Friday, January 12, 2007

 

Children of Men

For no reason at all, I imagined this film to resemble Michael Haneke's Time of the Wolf: subtle, disturbing, irresolved and quietly intense. It was instead more of a big-budget action movie whose art director consulted the dystopian literary canon for wisps of indie credibility. That probably sounds very disparaging, but this film was closer to that hot mess, V for Vendettathan I'd hoped.

All the same, a lot of the detail was striking. Beginning with the premise, two decades of infertility coinciding with and contributing to nuclear war, the permanent suspension of civil liberties (oh no), etc, is novel. I liked the lack of an explanation, although that did not imply a lack of exposition: characters swap sob-stories about when they first realized the world was going to hell, and the yellowed headlines papering a terrorist cell's hideout, while a nice visual, were too melancholic and backward-looking to be altogether believable. In other words, this movie succumbed to the near-universal affliction among dystopias, which is for characters rehash conversations and events that would have become, by the time of the movie according to the narrative's own chronology, ancient history. (New Yorkers just don't talk about Sept. 11 all the time). But that's just Hollywood's heavy hand, broadening the appeal.

Back to the good things. The symbol of the crown, so anachronistic and fainly embarrassing to many Brits, gets a steely update and serves as the focal point for the UK's self-hagiographic survival skills. Surveillance cameras along back-country roads are hot shit (as it were). The Ark of the Arts--I don't know; kind of ridiculous (although the truly inexplicable inclusion of an injured, possibly psychologically scarred boy playing a video game with wires under his fingernails is awesome). My favorite image was the sight (through a car window!) of a marching band and exotic animals on some sort of royal parade ground--it's crypto-imperialist, grotesque and somehow fascist, but without the obviousness of, say, "Big Brother is Watching You." Rampant toxic waste doesn't really make sense, but it was gross--as were fields of dead animals and people, burning--the spiritual pollution of the beloved English countryside.

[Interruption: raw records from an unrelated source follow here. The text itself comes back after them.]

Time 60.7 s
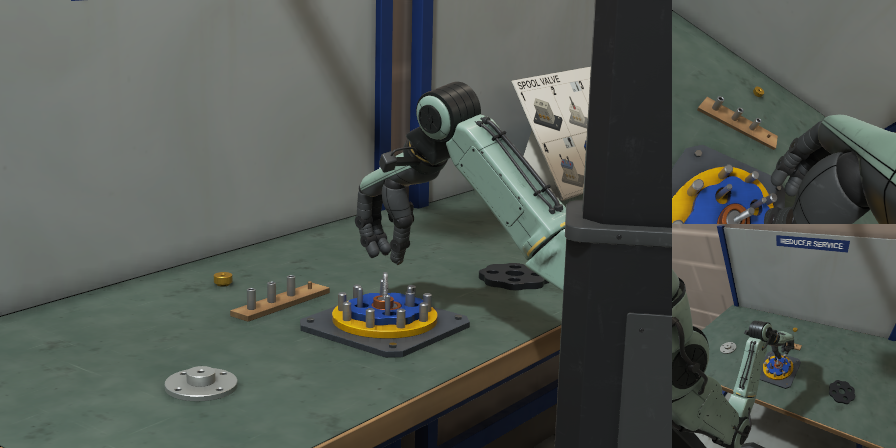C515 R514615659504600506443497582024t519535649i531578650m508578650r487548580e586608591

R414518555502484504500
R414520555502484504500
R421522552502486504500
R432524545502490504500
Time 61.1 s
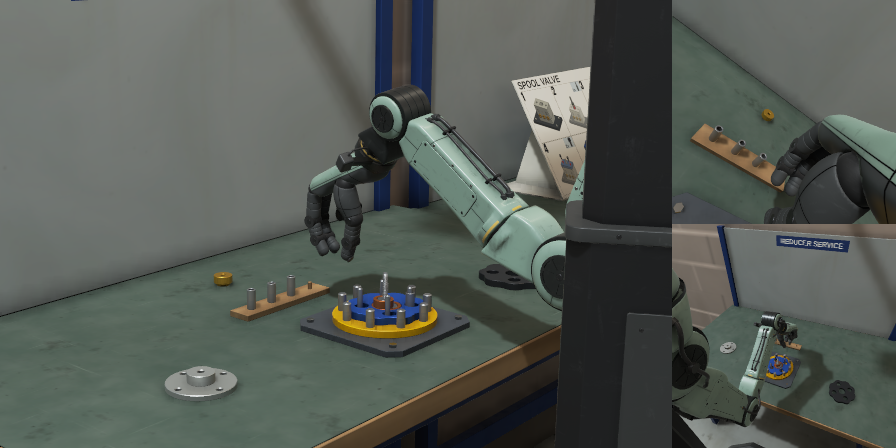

Mass deportations of illegal immigrants don't really hold up, either (Europe's low birth rates already force it to permit hundreds of thousands of foreign workers each year), but that's missing the point. The point--emphasized by radio deejay chatter, character backstories and lots of other details--is that the industrialized west may have already hit a point where a precipitating crisis (be it total infertility or anything else) will necessarily trigger a cascading series of actions and reactions leading only to a brutal and aesthetically hideous police state that dominates the media by fear and executes patently absurd policies. What stupider way to combat depopulation than by launching into xenophobic overdrive?

Along with V for Vendetta and 28 Days Later, there's a common theme of British anxiety in the age of terrorism or even just globalization. Always an island of relative stability, never been invaded in almost a thousand years, usually on the winning side of wars, a ghost of its former imperial self, a relatively tiny place that nonetheless gave birth to the world's lingua franca--still there's a streak of paranoia, over infection by disease (see Mary Shelley's The Last Man, or the laws quarantining all pets for six months before entry, to keep the UK free of rabies) or being entrapped by a futuristic fascism enforced by the isolation of being borderless and off to one side of Europe. A totalitarian government that can seal everyone in and manipulate the media to portray the rest of the world as having fallen into chaos is a fear peculiarly strong in Britain, judging by three recent post-apocalyptic films.